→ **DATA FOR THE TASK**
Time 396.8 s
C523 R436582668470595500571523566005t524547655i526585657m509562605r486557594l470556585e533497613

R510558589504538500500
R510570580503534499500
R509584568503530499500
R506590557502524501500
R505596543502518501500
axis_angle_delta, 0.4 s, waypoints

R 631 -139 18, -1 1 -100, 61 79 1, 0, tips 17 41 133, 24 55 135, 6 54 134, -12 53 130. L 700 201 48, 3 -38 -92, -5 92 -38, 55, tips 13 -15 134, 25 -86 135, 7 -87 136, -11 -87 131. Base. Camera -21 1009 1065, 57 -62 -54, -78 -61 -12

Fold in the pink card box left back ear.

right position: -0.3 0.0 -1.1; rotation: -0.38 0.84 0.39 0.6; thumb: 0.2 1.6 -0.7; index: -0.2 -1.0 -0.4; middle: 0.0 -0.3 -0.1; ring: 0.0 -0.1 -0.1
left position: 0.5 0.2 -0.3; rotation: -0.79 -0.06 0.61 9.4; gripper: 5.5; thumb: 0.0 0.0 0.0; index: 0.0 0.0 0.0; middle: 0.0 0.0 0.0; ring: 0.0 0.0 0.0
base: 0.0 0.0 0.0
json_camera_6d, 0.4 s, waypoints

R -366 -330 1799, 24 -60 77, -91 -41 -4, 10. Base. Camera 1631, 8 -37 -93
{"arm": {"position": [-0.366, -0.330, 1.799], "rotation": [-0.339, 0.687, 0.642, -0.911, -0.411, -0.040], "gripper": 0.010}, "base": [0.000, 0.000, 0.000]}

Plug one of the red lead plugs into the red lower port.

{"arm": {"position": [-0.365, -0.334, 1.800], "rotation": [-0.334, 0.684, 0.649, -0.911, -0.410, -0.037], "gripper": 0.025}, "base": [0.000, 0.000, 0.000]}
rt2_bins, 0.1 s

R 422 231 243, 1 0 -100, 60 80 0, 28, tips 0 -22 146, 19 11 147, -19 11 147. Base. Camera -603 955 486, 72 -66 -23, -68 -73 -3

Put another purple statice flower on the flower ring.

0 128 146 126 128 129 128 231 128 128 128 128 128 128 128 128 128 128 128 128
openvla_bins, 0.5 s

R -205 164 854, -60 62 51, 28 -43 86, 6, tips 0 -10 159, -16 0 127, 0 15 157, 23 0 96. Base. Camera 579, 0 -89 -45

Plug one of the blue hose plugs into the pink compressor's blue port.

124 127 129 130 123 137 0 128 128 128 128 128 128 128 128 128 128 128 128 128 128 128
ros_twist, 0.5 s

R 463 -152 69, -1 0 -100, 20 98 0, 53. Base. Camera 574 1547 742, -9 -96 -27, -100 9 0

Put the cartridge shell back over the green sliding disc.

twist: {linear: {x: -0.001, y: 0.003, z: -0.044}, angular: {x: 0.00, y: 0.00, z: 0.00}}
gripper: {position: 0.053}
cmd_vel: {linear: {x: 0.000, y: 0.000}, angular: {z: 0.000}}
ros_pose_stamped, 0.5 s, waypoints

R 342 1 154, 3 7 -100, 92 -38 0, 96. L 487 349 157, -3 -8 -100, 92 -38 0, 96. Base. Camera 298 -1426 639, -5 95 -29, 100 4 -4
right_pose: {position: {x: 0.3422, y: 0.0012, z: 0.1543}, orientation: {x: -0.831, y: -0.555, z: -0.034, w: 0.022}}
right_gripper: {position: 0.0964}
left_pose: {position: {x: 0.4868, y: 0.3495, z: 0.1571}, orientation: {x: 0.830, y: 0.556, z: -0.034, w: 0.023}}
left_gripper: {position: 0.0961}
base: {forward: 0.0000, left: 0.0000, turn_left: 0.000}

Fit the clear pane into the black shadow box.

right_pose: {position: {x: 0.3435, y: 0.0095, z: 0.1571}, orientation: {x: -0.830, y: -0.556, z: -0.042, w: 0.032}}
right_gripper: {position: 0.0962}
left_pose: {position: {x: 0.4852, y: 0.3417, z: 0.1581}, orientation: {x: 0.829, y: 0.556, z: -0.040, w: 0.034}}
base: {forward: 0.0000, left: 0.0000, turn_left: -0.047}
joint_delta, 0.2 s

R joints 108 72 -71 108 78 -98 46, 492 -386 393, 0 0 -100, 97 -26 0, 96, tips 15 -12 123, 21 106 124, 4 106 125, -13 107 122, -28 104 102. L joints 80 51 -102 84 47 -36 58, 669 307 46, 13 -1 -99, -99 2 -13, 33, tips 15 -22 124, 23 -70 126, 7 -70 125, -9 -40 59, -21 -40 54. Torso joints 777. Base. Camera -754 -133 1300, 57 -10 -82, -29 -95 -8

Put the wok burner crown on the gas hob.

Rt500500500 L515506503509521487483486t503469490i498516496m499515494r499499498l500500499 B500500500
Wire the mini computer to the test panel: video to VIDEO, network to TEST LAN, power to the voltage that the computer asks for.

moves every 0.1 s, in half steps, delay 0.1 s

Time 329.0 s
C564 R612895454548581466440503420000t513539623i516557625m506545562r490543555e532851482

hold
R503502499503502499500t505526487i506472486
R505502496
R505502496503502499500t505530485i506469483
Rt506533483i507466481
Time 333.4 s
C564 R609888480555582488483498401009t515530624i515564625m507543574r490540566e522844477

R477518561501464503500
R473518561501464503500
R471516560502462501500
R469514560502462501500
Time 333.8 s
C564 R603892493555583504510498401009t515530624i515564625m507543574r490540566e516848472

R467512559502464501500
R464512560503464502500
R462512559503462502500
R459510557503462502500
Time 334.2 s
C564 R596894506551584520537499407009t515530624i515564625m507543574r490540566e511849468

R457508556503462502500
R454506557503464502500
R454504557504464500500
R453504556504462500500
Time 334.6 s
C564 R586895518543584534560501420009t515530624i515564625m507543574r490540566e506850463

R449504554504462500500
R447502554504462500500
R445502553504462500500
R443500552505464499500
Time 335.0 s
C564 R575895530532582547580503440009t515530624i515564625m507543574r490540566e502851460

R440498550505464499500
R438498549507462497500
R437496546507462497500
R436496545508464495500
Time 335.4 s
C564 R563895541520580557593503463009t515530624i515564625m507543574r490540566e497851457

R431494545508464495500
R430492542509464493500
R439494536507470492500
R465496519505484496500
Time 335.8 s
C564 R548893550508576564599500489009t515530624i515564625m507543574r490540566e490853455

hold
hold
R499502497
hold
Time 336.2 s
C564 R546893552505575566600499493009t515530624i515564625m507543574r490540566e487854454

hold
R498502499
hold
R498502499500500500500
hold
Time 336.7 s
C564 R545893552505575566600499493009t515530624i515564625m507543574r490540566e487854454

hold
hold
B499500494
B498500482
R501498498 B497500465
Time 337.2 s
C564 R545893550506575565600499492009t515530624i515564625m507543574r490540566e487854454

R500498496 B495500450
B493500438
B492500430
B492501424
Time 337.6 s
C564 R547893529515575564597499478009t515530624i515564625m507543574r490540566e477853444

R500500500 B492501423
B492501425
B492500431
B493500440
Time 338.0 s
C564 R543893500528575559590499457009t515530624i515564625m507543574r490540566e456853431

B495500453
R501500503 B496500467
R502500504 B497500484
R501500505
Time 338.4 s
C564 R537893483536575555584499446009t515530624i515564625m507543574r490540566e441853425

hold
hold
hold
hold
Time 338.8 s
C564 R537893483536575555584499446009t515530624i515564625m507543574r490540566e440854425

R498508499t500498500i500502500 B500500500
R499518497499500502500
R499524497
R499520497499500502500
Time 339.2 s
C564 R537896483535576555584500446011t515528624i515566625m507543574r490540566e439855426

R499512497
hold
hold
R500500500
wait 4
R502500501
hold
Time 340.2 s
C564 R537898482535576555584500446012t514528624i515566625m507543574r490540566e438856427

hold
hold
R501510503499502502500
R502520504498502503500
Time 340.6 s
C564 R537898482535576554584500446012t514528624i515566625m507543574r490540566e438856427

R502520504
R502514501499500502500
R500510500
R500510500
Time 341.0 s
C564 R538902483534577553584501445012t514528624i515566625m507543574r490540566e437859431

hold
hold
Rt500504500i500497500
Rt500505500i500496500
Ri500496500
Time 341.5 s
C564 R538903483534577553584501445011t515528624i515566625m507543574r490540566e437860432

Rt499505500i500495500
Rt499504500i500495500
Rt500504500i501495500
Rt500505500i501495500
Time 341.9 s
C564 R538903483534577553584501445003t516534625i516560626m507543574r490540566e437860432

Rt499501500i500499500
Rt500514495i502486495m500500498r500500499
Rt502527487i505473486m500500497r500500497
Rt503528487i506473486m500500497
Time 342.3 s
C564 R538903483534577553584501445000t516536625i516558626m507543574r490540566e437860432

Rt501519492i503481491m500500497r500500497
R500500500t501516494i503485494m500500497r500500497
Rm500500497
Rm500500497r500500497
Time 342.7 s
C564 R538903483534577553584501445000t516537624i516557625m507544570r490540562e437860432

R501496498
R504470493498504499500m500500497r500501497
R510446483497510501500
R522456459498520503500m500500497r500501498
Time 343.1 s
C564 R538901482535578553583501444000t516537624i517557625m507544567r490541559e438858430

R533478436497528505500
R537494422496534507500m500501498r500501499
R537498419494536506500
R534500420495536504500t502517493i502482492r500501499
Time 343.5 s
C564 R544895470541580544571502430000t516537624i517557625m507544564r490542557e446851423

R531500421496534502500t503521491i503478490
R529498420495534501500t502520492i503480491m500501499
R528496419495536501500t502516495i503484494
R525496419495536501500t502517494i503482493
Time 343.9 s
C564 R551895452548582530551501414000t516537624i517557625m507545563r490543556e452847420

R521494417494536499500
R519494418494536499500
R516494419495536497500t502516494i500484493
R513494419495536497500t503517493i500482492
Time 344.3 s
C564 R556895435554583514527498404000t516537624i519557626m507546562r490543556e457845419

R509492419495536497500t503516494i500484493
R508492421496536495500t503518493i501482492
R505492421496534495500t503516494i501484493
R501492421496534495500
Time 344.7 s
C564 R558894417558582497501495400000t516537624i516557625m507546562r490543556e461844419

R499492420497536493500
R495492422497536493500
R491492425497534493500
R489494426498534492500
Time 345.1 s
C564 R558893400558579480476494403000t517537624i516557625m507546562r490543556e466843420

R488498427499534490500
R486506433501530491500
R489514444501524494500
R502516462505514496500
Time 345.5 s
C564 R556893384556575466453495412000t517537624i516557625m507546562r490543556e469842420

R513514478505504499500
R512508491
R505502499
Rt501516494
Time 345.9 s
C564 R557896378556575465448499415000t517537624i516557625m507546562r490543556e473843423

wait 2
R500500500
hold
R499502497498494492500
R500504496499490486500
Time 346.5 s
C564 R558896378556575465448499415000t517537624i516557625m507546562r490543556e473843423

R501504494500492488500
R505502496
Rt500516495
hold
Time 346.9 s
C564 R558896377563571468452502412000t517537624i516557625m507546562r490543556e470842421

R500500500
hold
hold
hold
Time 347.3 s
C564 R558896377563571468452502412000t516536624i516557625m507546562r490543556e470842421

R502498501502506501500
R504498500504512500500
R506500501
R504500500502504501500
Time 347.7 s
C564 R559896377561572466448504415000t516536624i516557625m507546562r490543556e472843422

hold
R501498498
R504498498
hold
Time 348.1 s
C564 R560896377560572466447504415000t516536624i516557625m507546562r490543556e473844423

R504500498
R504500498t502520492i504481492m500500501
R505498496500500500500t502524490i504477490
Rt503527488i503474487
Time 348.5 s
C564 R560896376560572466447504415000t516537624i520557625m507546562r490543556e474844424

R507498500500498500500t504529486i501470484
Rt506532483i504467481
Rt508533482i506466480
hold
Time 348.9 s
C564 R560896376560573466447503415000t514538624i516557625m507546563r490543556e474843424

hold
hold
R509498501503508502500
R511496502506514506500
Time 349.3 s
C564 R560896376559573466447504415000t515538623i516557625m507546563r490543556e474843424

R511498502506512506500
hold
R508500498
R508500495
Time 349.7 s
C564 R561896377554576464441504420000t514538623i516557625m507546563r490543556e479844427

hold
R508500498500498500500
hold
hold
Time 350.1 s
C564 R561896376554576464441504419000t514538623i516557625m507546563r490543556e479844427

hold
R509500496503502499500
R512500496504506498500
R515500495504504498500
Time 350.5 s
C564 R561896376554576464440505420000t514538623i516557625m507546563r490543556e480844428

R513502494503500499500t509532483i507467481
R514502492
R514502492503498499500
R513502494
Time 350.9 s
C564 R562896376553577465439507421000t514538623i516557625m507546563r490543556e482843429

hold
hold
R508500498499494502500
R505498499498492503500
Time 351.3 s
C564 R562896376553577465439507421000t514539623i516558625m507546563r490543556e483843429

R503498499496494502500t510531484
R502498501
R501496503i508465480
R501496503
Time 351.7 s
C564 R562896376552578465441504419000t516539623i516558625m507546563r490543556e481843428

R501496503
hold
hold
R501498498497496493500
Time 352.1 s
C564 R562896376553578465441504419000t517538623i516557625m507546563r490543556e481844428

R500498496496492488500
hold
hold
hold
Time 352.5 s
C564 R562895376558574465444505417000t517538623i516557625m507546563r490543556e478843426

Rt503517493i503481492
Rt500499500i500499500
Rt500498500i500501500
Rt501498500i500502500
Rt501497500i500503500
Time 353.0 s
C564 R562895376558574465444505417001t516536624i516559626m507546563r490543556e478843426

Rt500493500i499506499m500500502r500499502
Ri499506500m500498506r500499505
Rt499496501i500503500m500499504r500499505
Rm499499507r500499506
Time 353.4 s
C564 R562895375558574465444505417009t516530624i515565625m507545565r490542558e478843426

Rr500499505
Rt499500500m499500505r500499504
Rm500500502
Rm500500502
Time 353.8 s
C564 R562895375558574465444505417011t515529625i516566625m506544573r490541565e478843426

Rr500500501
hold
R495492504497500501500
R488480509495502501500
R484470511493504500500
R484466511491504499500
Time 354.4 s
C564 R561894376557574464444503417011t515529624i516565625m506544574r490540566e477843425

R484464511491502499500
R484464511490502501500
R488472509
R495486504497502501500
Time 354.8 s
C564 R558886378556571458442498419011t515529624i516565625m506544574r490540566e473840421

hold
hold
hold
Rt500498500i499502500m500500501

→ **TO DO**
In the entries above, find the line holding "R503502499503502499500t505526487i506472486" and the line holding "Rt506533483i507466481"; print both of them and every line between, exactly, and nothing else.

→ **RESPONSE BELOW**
R503502499503502499500t505526487i506472486
R505502496
R505502496503502499500t505530485i506469483
Rt506533483i507466481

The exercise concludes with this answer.